Indigo, where we went for the big committee meal, is on another level entirely. It does serious gastronomy. I had the venison carpaccio to start (Åland is blessed with both roe deer and elk in abundance), followed by the crispy smoked duck breast with Portobello mushrooms and sage gnocchi. Yum! And while it is pricey, by the time you convert back from Euros to pounds it is not that much more expensive than going for a curry in London.

This restaurant was also the source of all the asparagus jokes that you may have seen on Twitter. Johan Jönsson is a vegetarian, and was poorly catered for by the menu. Worse still, he doesn’t like asparagus. It was here that we learned that the Finnish words for asparagus and broccoli are very similar, and the Swedish-speaking restauranteurs had got them mixed up. So the menu said “asparagus” in Swedish and English, but “broccoli” in Finnish. Very confusing. Also asparagus is a seasonal delicacy in Åland in the spring. So, like dill pickle in American sandwiches, you always get it in everything, whether you ordered it or not. They even brought us little shot glasses of asparagus soup as a free extra course. Poor Johan took it all in very good humor.
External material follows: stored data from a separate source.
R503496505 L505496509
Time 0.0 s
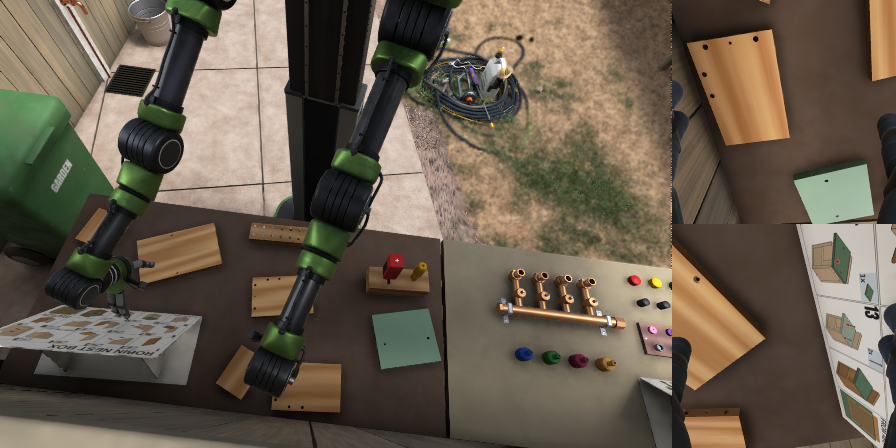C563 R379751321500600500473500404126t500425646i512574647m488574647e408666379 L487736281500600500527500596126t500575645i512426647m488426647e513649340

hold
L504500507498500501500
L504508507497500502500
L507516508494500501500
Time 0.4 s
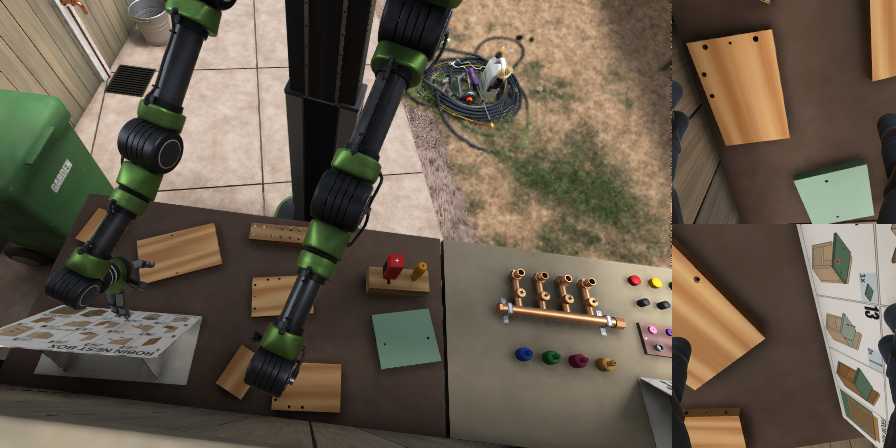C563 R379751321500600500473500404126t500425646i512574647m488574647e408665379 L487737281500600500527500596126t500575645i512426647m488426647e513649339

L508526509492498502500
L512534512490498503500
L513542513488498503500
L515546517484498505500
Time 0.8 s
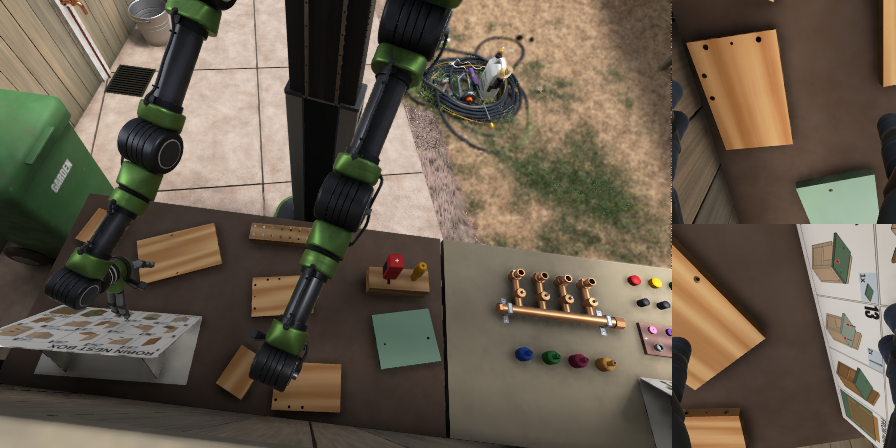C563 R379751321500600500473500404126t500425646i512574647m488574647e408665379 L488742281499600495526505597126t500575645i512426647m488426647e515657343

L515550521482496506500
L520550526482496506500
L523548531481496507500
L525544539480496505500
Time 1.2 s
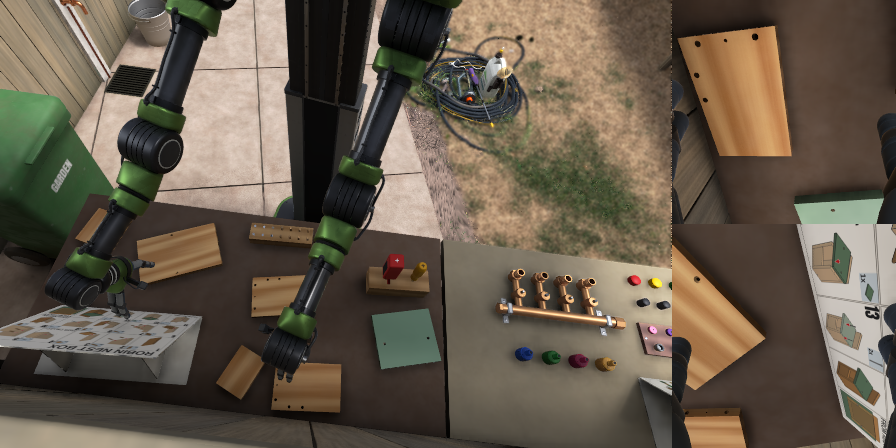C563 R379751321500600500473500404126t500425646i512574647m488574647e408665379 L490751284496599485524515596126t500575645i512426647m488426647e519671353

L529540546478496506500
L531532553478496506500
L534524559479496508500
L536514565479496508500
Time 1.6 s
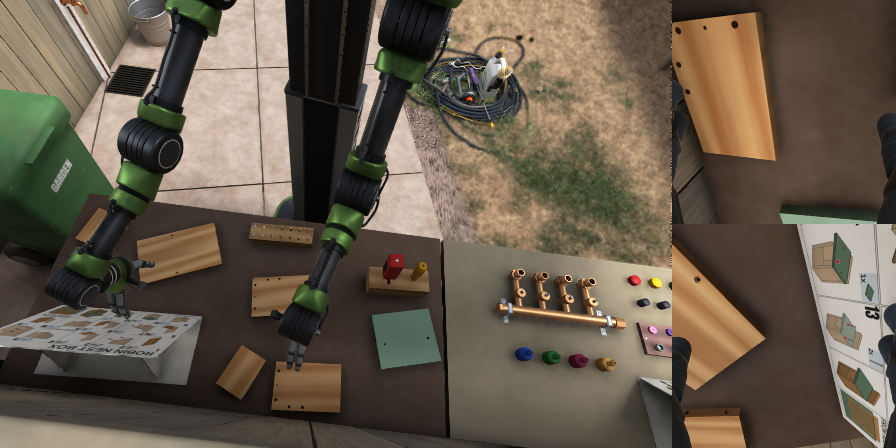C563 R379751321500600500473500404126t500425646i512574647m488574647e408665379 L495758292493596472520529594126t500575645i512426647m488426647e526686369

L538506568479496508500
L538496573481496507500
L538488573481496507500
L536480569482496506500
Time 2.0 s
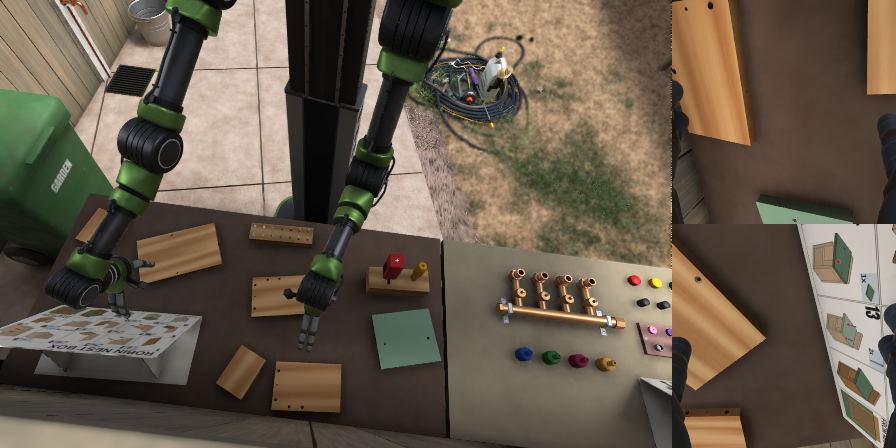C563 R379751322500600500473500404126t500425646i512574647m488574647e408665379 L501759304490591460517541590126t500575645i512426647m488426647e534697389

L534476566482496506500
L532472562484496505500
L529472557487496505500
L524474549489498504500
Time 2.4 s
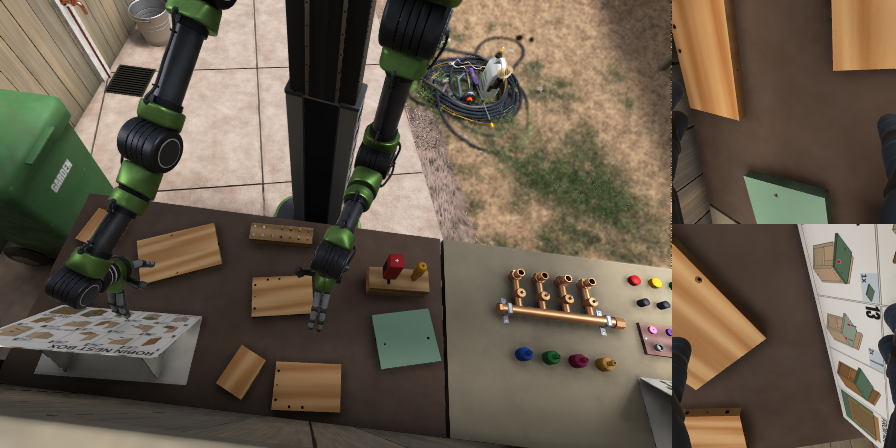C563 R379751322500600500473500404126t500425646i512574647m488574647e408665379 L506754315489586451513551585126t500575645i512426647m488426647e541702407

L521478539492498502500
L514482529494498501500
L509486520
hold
And so to next year. Do I want to go back? Of course I do. I want more of those wonderful chocolates. Also I want to find the salami that Christian served with the Baltic Porter, not to mention a bottle or two of that beer. And I want to visit the Pommern. She’s moored just along from the hotel, and is now a museum ship. Why the excitement? Because she’s an actual, genuine windjammer: the ultimate in sailing ships. Some of you may have eaten aboard the giant Moshulu in Philadelphia. The Pommern, on the other hand, is preserved in its original form as a museum ship, like the Balclutha in San Francisco.

Many of the windjammers, including all of the above, were built on the Clyde in Glasgow. However, they were owned and operated by different companies. The largest of these was the Gustaf Erikson line based in Mariehamn. Because Erikson specialized in these beautiful vessels, and stuck with them long after everyone else had converted to steam, there was a time when Åland had the largest sailing fleet in the world.
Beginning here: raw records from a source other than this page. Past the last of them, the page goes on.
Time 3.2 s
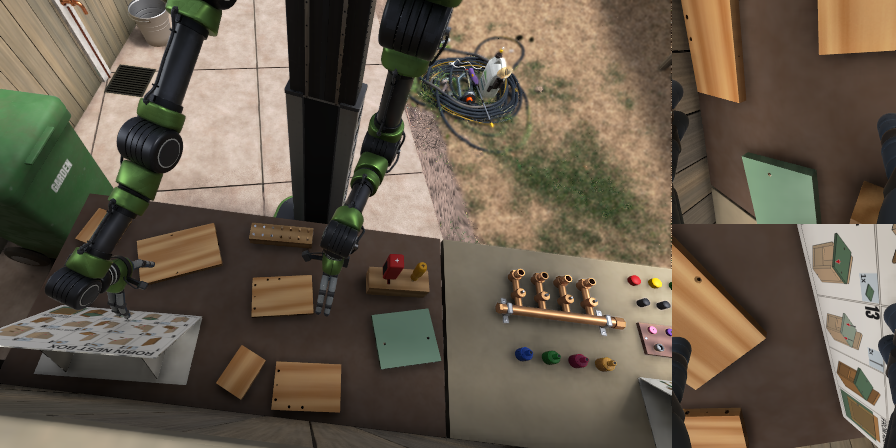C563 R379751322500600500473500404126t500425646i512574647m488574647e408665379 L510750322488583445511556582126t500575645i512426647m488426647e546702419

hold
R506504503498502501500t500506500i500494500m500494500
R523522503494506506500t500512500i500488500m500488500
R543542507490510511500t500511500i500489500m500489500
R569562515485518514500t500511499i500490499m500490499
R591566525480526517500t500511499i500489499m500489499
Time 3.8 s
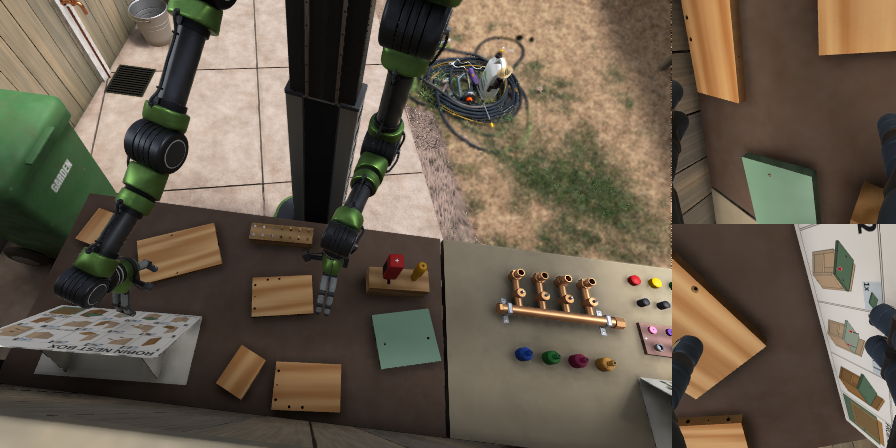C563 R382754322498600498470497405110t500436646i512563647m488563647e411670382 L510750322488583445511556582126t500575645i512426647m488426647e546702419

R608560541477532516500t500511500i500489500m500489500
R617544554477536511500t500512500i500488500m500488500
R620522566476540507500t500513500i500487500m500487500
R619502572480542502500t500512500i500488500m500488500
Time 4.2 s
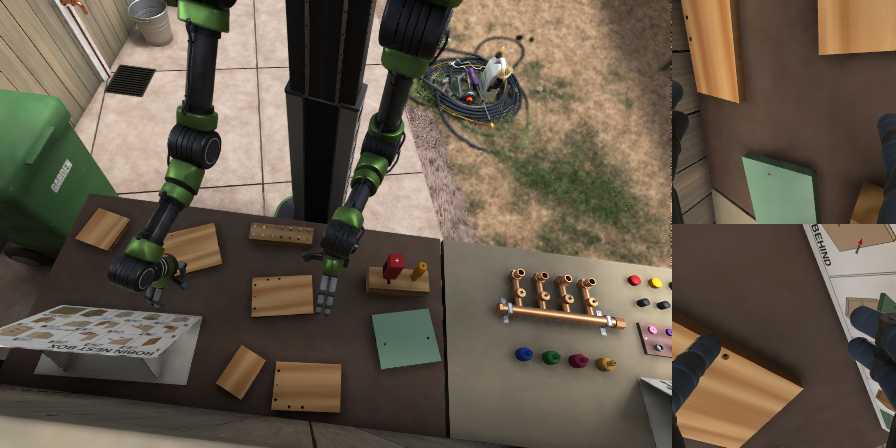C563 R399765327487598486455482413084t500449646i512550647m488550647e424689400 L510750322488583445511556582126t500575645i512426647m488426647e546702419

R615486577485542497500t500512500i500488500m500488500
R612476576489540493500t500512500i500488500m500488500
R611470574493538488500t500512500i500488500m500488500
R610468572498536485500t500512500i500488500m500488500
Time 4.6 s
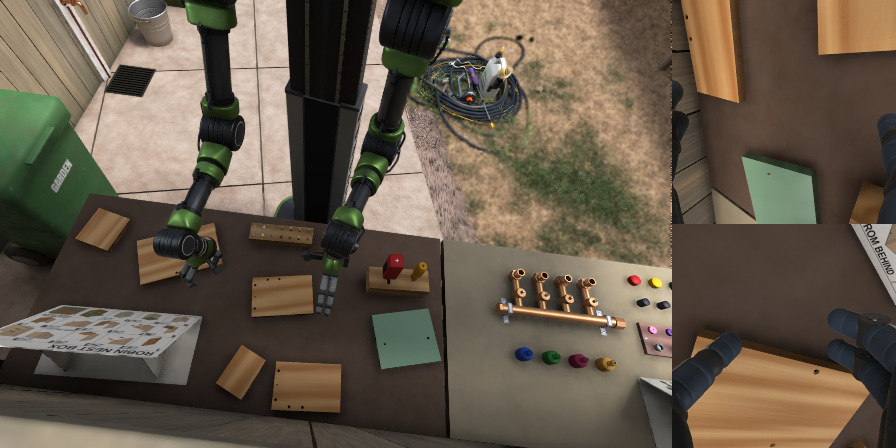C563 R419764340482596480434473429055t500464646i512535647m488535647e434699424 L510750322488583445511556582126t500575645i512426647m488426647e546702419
I’m talking history again, aren’t I? And boats. Salt water in the veins, you see. And Åland looks very like Cornwall (and therefore like Maine) in many ways. Åland feels like home.

Oh, and for those of you wondering how to pronounce Åland, the closest English translation would be awe-land.

There are photos. Some of them are from the couple of days I had in Helsinki after the convention during which time Otto & Paula took me to see the fortress island of Suomenlinna, and also Helsinki’s answer to Fry’s Electronics.

6 thoughts on “Åcon 5

  1. How ever much I would like to take full credit of the quiz, I can’t. The brain and creator behind the fantastic “Never mind the buzzaldrins” is Jukka Halme and usually he hosts the show in his fabulous way, of which I could only be a pale imitation. This time though Jukka got the flu, so he asked me to stand on as the host for the quiz. I could never be as funny as Jukka, but I managed to make the audience laugh and everyone seemed to have a good time. But next time you’ll get to enjoy the quiz as it should be. 🙂

  2. “I note in passing that Åcon has a serious panel parity problem. Those two panels had one male panelist between them. There were other all-female panels too.”

    The gender balance was something like 70/30 percent, pretty normal for a science fiction convention, I’d say.

    (Method: counting appearances in the programme printed in the programme book. If you were in three panels, you count three times. If you were recruited to a quiz on site, that doesn’t count.)